The sound was one memory all the players cited, and the other was the emotion that lay behind it. The most common theme that surfaced in recent interviews was the notion the game was the only one of their careers in which they felt football wasn't the most important thing.
"It took you back to what the city had endured and, without putting pressure on us, it was, 'You're a symbol of hope, and you represent these people who have just been through so much,' " Brees said. "They're apartments for rent los angeles counting on you, but they're also giving you strength."
"That game was so little about football, and it felt like it wasn't about football, you know?" he said. "You look into the stands that game and there's people crying, there's guys on the sideline crying. It was finally a chance for people, I don't know, to not think about what was going on in their lives and because of that it wasn't apartments for rent los angeles football.
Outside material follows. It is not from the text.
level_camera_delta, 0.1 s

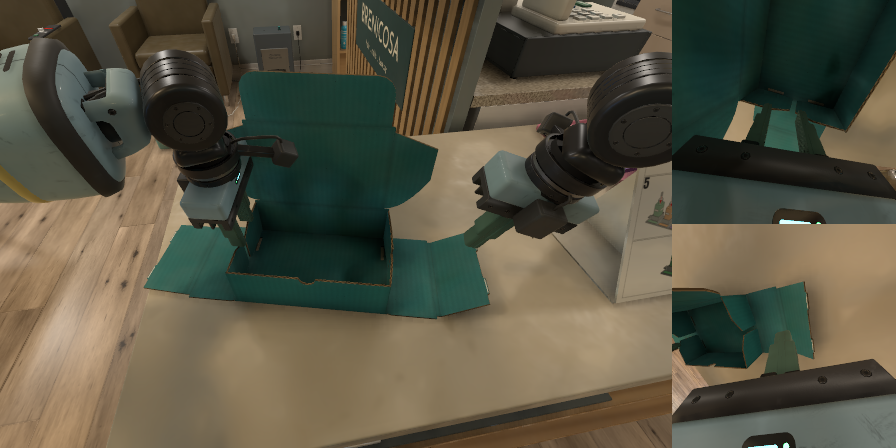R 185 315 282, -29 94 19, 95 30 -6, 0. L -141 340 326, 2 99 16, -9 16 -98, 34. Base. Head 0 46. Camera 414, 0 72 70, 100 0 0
It was like a release, and that's what made that game unique.
"I think there was a pressure to perform in that game that was different, because you had to win, you had to win for the people who were there, for the people in the city. I don't think there will every be a game with that feeling, I will probably never play in one. You spent the whole game with goosebumps on every play, and it was emotional, and the locker room was emotional, and I remember walking out of the stadium and seeing everybody, and I mean everybody, crying. People for two years after that, I got thanked by people. I didn't even dress for that game, and people would come up and say, 'Thanks.' You could tell it meant a lot. That was kind of my introduction to the relationship between the team and the fans here, which was something a lot of us didn't understand."
"That game and that season in many ways was more significant than the '09 Super Bowl because apartments for rent los angeles that game was the only time that I can recall being involved in a game that was way more important apartments for rent los angeles than just sport," Payton said. "There was so much more interest in that night by so many other people that just aren't normally football fans, so that was uniquely different than anything apartments for rent los angeles we'd been a part of, at least for myself."